The presentation left the impression that Amazon was pitching the service as a tool for digitally raising the dead. Prasad walked that back a bit in a subsequent interview on the sidelines of Amazon’s re:MARS technology conference in Las Vegas, saying the service wasn’t primarily designed to simulate the voice of dead people.
“It’s not about people who aren’t with you anymore,” he said. “But it’s about, your grandma, if you want your kid to listen to grandma’s voice you can do that, if she is not available. Personally I would want that.”
As the presentation ricocheted around the web, the creep factor dominated the discourse. But more serious concerns emerged, as well. One was the potential for deploying the technology to create deepfakes — in this case using a legitimate recording to mimic people saying something they haven’t actually vocalized.

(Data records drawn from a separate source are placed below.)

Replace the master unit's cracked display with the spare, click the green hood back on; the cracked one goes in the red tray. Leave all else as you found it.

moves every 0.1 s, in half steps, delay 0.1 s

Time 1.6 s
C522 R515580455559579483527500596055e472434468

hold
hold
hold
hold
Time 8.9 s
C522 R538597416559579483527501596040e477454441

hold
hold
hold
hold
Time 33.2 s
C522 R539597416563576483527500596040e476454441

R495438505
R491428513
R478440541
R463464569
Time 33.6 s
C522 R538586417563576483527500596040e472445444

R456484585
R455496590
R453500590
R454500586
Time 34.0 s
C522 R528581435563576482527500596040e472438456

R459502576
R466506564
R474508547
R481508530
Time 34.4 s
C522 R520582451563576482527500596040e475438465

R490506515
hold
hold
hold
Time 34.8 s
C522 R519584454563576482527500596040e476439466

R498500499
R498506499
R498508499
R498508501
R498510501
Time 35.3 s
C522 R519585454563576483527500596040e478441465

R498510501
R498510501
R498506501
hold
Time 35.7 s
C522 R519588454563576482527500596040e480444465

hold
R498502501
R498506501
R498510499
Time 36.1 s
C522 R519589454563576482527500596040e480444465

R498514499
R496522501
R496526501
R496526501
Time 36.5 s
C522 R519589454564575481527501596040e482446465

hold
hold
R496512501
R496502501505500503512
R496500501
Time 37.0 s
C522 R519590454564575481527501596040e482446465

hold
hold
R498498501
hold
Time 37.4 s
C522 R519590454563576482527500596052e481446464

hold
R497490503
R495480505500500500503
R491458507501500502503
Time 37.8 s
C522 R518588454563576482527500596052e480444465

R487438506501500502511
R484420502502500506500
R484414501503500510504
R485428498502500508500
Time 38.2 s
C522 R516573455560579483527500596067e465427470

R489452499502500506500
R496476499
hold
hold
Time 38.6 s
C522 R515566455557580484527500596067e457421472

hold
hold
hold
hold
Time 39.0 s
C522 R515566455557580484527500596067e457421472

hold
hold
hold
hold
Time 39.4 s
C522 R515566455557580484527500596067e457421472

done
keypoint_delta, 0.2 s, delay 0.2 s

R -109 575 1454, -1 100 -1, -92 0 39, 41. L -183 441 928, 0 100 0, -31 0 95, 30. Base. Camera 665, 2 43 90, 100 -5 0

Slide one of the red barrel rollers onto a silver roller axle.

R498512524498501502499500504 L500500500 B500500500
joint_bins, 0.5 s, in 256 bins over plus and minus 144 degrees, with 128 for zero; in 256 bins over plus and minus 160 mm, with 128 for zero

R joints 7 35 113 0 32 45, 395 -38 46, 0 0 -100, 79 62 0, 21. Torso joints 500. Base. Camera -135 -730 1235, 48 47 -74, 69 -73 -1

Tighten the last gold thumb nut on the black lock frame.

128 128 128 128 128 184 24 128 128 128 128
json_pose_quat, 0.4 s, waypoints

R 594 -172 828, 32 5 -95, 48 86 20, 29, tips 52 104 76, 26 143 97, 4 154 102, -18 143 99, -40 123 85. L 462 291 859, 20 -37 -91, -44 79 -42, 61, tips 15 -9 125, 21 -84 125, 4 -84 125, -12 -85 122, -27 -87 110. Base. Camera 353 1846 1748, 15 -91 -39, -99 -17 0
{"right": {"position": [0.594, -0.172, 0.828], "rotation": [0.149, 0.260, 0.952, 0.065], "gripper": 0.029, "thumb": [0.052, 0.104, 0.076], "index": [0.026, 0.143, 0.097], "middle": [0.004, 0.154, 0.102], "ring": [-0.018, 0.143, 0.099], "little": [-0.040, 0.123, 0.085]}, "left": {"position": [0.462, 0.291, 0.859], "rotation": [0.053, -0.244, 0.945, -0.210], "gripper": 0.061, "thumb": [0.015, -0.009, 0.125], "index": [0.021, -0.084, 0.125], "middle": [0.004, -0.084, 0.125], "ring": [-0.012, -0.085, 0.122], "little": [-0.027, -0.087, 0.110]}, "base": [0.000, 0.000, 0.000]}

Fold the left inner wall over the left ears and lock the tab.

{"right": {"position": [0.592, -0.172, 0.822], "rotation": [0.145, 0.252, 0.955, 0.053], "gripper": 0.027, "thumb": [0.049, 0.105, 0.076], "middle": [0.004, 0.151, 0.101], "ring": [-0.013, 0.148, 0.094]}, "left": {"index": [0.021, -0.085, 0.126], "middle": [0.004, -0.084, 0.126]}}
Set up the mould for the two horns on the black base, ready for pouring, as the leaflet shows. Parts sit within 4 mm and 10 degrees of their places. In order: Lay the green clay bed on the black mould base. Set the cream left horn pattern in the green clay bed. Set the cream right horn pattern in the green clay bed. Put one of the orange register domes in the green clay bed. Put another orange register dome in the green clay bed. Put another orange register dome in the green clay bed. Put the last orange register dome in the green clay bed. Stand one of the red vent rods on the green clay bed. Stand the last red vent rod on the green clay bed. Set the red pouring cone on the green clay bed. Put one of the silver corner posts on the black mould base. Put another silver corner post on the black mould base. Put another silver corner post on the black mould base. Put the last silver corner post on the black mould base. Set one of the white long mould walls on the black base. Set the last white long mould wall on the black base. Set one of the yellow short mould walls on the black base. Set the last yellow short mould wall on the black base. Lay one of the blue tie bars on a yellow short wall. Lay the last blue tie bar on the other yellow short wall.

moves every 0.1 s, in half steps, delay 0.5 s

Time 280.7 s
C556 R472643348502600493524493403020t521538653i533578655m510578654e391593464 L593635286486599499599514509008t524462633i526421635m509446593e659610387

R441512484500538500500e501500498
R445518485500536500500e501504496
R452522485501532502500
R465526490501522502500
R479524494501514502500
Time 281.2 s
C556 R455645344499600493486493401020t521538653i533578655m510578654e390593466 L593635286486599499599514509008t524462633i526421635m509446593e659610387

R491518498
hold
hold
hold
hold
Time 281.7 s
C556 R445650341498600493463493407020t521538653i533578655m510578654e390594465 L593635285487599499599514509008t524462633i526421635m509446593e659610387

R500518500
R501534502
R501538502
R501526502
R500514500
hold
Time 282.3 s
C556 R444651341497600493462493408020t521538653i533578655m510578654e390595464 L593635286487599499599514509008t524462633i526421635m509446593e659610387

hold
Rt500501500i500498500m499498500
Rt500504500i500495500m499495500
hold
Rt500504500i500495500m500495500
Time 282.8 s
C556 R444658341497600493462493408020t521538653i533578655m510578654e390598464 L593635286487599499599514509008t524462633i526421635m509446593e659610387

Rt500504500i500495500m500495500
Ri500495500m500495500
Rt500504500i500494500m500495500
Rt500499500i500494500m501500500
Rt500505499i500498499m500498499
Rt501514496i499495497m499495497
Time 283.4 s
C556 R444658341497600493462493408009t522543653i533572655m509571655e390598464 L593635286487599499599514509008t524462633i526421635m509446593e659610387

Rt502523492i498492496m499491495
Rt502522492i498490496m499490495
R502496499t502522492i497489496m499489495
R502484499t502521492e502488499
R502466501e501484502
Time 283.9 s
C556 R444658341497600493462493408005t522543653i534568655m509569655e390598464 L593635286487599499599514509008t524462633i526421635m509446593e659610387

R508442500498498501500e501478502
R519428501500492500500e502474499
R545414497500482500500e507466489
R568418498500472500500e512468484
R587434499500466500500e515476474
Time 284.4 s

Siwei Lyu, a University of Buffalo professor of computer science and engineering whose research involves deepfakes and digital media forensics, said he was concerned about the development.
“There are certainly benefits of voice conversion technologies to be developed by Amazon, but we should be aware of the potential misuses,” he said. “For instance, a predator can masquerade as a family member or a friend in a phone call to lure unaware victims, and a falsified audio recording of a high-level executive commenting on her company’s financial situation could send the stock market awry.”
While Amazon didn’t say when the new Alexa feature would be rolled out, similar technology could eventually make such mischief a lot easier. Prasad said Amazon had learned to simulate a voice based on less than a minute of that person’s speech. Pulling that off previously required hours in a studio.